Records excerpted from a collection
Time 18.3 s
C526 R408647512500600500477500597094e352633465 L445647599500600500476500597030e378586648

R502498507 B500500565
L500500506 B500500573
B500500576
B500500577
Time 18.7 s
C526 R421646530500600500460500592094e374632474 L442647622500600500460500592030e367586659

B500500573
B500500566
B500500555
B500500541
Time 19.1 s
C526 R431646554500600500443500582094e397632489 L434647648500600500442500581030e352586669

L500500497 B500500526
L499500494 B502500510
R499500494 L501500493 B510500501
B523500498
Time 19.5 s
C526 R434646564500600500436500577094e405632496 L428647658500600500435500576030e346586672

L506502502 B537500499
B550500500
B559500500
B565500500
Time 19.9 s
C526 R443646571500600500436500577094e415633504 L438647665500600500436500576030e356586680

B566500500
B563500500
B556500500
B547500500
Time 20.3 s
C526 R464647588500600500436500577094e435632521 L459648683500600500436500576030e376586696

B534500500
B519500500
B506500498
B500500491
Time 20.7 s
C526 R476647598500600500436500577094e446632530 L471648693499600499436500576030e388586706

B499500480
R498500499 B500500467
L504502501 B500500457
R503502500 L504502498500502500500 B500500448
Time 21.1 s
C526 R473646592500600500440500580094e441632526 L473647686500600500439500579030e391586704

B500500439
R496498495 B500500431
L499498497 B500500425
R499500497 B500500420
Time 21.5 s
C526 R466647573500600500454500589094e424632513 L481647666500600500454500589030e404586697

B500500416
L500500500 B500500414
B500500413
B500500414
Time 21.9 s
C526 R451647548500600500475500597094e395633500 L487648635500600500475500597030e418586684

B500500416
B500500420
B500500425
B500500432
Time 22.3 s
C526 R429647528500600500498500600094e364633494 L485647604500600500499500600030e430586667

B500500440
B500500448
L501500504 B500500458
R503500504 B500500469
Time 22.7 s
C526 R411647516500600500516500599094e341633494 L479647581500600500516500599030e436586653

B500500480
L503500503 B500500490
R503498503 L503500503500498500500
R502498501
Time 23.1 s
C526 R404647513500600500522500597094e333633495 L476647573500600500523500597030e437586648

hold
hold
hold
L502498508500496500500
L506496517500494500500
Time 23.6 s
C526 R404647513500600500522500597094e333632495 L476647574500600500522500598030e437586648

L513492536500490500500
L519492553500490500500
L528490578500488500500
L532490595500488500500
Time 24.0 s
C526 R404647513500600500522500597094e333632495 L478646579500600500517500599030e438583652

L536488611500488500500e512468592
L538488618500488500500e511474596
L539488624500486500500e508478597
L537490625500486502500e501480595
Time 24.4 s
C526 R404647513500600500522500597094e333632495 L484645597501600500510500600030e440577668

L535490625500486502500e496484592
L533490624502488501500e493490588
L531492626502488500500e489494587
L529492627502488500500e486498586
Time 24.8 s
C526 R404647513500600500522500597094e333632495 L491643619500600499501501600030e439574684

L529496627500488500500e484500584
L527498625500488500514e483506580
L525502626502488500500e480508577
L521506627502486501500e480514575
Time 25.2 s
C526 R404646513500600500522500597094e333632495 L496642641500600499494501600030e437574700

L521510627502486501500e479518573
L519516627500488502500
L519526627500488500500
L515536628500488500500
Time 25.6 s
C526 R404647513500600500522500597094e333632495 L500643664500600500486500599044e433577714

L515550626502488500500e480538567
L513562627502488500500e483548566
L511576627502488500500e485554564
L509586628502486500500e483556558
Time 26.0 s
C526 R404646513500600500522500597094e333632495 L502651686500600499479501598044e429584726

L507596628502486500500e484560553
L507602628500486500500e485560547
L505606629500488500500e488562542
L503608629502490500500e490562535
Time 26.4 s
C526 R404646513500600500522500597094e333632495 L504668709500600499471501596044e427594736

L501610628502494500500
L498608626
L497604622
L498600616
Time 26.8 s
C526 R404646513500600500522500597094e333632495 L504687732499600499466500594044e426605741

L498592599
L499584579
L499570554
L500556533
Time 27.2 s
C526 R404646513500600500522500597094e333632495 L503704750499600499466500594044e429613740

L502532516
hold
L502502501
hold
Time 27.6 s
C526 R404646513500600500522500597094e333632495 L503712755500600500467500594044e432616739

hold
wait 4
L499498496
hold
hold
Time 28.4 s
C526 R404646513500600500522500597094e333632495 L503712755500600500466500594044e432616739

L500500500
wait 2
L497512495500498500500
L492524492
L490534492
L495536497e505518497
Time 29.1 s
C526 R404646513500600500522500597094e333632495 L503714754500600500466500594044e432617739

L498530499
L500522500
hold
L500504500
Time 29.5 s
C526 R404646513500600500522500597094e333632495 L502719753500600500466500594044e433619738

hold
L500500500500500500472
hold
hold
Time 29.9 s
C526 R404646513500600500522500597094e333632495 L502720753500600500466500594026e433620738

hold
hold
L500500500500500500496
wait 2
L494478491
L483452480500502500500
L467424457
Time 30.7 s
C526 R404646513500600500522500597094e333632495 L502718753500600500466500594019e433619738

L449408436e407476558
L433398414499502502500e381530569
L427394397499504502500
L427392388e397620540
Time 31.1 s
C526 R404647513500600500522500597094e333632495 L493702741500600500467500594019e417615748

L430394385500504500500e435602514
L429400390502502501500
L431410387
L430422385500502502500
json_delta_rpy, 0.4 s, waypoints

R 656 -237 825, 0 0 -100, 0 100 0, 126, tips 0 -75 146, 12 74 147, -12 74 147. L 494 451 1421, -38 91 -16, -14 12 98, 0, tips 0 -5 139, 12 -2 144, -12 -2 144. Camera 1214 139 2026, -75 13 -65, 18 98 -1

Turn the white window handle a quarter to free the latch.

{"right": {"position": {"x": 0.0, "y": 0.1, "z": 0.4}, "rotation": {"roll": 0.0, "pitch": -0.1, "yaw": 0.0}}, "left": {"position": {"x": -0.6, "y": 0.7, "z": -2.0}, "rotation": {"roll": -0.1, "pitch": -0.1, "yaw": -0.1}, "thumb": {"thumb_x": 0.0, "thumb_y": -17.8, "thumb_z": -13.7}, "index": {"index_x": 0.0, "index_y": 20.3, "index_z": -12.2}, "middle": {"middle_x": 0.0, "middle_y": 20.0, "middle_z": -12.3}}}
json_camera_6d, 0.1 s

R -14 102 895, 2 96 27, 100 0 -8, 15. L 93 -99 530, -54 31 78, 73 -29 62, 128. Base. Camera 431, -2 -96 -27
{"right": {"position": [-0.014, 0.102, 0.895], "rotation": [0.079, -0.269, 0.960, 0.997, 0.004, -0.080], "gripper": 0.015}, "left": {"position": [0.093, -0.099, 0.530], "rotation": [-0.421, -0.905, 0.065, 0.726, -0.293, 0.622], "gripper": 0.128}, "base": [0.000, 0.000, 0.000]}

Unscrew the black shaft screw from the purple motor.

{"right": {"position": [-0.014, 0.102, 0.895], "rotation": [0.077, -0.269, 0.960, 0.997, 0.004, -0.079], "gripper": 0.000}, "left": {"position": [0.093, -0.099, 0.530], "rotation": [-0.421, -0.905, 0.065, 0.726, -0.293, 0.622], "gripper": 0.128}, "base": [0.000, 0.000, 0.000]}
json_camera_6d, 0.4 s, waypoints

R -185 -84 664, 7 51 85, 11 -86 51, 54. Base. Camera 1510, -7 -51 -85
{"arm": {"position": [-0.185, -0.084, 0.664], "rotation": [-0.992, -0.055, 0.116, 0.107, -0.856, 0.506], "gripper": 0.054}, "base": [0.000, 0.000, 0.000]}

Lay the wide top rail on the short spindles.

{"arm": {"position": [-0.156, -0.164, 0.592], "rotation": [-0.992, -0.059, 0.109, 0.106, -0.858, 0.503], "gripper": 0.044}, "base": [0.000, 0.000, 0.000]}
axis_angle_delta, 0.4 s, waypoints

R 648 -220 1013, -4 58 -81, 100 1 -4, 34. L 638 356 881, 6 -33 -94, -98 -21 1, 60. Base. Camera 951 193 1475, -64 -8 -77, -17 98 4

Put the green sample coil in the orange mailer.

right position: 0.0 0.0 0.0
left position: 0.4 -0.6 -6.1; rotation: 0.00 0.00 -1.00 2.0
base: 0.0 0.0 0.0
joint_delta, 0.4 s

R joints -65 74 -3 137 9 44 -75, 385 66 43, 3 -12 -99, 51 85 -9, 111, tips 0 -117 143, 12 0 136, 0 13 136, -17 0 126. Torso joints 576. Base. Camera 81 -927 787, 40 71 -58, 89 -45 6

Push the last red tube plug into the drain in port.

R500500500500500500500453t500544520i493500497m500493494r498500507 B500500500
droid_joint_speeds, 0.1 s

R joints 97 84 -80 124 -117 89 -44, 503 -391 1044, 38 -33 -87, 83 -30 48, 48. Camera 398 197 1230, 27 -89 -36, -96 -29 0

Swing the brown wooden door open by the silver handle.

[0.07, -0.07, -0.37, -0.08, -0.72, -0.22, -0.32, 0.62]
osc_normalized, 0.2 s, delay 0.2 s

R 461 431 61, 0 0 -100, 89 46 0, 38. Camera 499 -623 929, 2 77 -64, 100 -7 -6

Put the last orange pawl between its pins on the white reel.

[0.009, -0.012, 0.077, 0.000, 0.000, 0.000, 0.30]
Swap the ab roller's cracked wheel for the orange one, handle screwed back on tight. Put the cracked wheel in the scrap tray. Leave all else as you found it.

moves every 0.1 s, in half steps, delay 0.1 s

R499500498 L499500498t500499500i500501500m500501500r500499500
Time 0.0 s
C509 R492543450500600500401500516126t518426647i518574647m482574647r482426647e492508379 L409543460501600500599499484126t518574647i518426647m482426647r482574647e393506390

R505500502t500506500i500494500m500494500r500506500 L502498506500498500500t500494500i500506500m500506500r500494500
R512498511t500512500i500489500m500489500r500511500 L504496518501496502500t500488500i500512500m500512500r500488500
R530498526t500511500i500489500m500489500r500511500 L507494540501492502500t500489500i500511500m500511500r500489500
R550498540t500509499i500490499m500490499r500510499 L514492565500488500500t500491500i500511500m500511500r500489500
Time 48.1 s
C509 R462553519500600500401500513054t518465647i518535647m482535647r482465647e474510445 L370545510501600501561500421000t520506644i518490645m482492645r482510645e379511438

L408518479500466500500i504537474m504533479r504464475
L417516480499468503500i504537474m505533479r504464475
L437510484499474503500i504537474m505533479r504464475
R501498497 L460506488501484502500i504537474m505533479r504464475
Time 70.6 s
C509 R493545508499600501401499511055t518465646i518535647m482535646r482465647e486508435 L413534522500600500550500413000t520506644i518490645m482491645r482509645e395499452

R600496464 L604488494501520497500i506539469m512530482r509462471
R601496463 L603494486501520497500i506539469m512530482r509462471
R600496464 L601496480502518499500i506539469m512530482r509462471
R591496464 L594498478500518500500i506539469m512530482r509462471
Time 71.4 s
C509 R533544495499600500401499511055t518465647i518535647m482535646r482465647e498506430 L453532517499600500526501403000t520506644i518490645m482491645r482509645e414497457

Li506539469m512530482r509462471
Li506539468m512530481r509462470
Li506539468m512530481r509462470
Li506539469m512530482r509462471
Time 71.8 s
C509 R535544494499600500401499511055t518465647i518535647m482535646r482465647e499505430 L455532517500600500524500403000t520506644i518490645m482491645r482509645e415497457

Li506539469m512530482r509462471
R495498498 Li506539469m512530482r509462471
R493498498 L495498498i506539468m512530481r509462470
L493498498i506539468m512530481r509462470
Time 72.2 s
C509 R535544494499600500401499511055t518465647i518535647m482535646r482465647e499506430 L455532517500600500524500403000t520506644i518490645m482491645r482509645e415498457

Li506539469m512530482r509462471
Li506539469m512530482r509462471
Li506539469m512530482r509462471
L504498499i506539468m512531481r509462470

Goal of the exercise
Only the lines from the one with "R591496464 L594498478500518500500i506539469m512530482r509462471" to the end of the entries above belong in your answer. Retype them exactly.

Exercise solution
R591496464 L594498478500518500500i506539469m512530482r509462471
Time 71.4 s
C509 R533544495499600500401499511055t518465647i518535647m482535646r482465647e498506430 L453532517499600500526501403000t520506644i518490645m482491645r482509645e414497457

Li506539469m512530482r509462471
Li506539468m512530481r509462470
Li506539468m512530481r509462470
Li506539469m512530482r509462471
Time 71.8 s
C509 R535544494499600500401499511055t518465647i518535647m482535646r482465647e499505430 L455532517500600500524500403000t520506644i518490645m482491645r482509645e415497457

Li506539469m512530482r509462471
R495498498 Li506539469m512530482r509462471
R493498498 L495498498i506539468m512530481r509462470
L493498498i506539468m512530481r509462470
Time 72.2 s
C509 R535544494499600500401499511055t518465647i518535647m482535646r482465647e499506430 L455532517500600500524500403000t520506644i518490645m482491645r482509645e415498457

Li506539469m512530482r509462471
Li506539469m512530482r509462471
Li506539469m512530482r509462471
L504498499i506539468m512531481r509462470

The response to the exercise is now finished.